Alzheimer’s Diagnosis through Audio Analysis
Supervised by Professor Xiang Fan, I wrote a paper as a first author.
We constructed an end-to-end AD vs. non-AD binary classification model based on speech, achieving cross-language AD diagnosis for the first time: training the model on an English public database and achieving good results on a local Chinese database. We were pioneers in using large language models and translation techniques to enhance the model’s capabilities and address cross-language issues. The entire model consists of four components: ASR (Whisper), translation (GLM-4), embedding (Embedding-3), and classifier (common models like XGBoost and our custom neural network). Throughout this process, extensive experiments were conducted to improve performance, resulting in excellent outcomes.
I led the entire project, including literature review, direction selection, model construction, experimental design and execution, and paper writing.
What I get
During this period, I significantly enhanced my literature search and reading skills, organized my code better, and systematically learned about academic writing, greatly improving my writing abilities.

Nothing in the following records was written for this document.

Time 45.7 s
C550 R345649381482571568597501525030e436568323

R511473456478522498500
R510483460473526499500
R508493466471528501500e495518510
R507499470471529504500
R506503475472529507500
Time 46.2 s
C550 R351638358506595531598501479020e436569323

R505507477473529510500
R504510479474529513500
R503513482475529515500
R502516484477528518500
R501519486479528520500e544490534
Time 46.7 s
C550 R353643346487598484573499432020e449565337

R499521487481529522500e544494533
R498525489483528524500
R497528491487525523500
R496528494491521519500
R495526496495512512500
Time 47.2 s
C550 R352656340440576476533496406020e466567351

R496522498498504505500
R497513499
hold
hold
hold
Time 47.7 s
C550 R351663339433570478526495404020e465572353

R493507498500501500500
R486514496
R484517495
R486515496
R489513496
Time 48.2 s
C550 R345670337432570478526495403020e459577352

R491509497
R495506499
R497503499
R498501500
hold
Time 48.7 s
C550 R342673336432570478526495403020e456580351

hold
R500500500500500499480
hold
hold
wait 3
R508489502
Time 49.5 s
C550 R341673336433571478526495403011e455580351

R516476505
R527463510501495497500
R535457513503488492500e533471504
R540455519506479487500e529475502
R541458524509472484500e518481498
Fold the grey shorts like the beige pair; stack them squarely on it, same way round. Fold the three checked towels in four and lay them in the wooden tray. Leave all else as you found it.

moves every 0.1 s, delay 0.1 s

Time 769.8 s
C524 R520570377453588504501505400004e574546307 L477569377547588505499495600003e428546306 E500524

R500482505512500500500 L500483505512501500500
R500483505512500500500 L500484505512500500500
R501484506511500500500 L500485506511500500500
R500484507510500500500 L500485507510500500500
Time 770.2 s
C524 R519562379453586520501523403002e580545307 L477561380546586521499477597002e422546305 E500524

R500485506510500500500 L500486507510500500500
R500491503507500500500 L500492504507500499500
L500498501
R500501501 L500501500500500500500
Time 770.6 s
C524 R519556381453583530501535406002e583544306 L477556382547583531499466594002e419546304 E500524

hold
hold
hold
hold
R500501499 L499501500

This also made me realize the importance of interdisciplinary collaboration: Professor Xiang Fan, as an expert in clinical care, can inform me about the pain points of cutting-edge models and the real clinical needs, which greatly aids in our model construction and the selection of research priorities. Meanwhile, my model can conveniently assist them in pre-screening potential patients, providing a powerful analytical tool. I am also very eager to engage in interdisciplinary communication and research, offering solutions based on practical needs while integrating cutting-edge algorithms.
What next
In the future, I will attempt to explore some semantic feature extraction to find clinically interpretable models. I plan to design better classifiers to better utilize embeddings, and I will also explore the combination of semantic and temporal features to enhance the capabilities of large language models.